Nigeria Star Kelechi Iheanacho Used to Be Beaten by His Dad for Playing Football… Now He’s His No1 Fan


KELECHI IHEANACHO’S father used to beat him with a belt for playing football — but now he is his No1 fan.

The Nigeria striker, 21, revealed his strict dad James was worried he would not make it as a footballer and warned him to concentrate on his studies instead.

Kelechi Iheanacho has revealed his dad would ‘beat’ him for playing football

But the disciplining subsided when Iheanacho’s school teacher visited their home in Obogwe to announce he had been selected for a regional tournament.

The Leicester striker said: “It is ironic my father is now my biggest fan. I got beat up by him whenever I stepped out to play football!

“I was always on the receiving end of my father’s belt or whatever else he could find.

“Sometimes I laugh, but I guess it’s been written by God that my life would take such a route. He was only looking out for me.”

Kelechi Iheanacho called his dad’s attitude to football now ‘ironic’

Mum Mercy was a lot more supportive but she passed away when Iheanacho was just a teenager.

Yet the star believes she will be cheering him on from heaven and has promised to dedicate all his World Cup goals to her.

He added: “It makes me sad that she is not with me in Russia. Death was unkind to me but life has given me a chance to make her proud.

“Sometimes you wish there was a way to send a message to heaven and remind her that I will forever cherish her support.

“I always dedicate my goals to her when I point to the sky. It’s for her and to thank God for everything.

“Football is a team sport and I’d rather place the team above my personal desires.

“But, as a striker, you’d fancy some goals at the World Cup so if I get to score I’ll dedicate them all to her.”

Mercy died after a brief illness while her son was starring for Nigeria at the 2013 African Under-17 Championships in Morocco.

He said: “She was my only supporter in the beginning. She believed in me. Something tells me she’ll be watching from above and clapping.”

Iheanacho has enjoyed a meteoric rise since those early days.

He was voted the Most Valuable Player at the 2013 Under-17 World Cup and snapped up by Manchester City in July 2014.

Leicester then splashed out £25million to sign him in August and last season he bagged ten goals in 34 games for club and country despite a niggling foot injury.

Now he is ready to showcase his talents after being told eight years ago he would grace the 2018 World Cup.

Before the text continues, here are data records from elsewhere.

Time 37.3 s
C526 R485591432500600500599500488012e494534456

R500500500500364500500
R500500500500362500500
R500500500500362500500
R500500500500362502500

Iheanacho added: “When I played for the Under-13s, then Nigerian Football Federation president Sani Lulu said we would be playing at the 2018 World Cup.

“And here I am, going to my first World Cup. It’s a complete circle for my career.

“I played in the Under-17 and Under-20 Fifa tournaments for Nigeria but if anyone had said I would be playing in the World Cup four years ago I would have thought it was a joke.”

Iheanacho and Co open their Group D campaign against Croatia in Kaliningrad today and also face England’s Euro 2016 conquerors Iceland and Lionel Messi’s Argentina.

Nigeria take on Croatia in their first game of the 2018 World Cup

Iheanacho scored in Nigeria’s 4-2 friendly win over Argentina in November and played in the 2-1 Wembley defeat to Gareth Southgate’s Three Lions earlier this month.

But he admitted: “Everyone says it’s going to be different with Messi. We have two important games before then, so Argentina can wait.

“We’ve been criticised a lot because of the results from our friendlies but our fans must understand we learned lessons from those.

“Favourites we are not but we are a good young team with positive vibes. You go into the tournament to compete — not to just feel the moment and return home.”

Regardless of whether they progress in the finals, Iheanacho says the team’s fluorescent lime green retro shirts have already made them one of the most talked-about teams in Russia.

Kit suppliers Nike took a staggering three million pre-orders, while the shirts sold out within minutes of their launch.

And Iheanacho revealed: “I’ve had a number of people asking me for a shirt, while some friends have told me not to swap shirts in Russia.”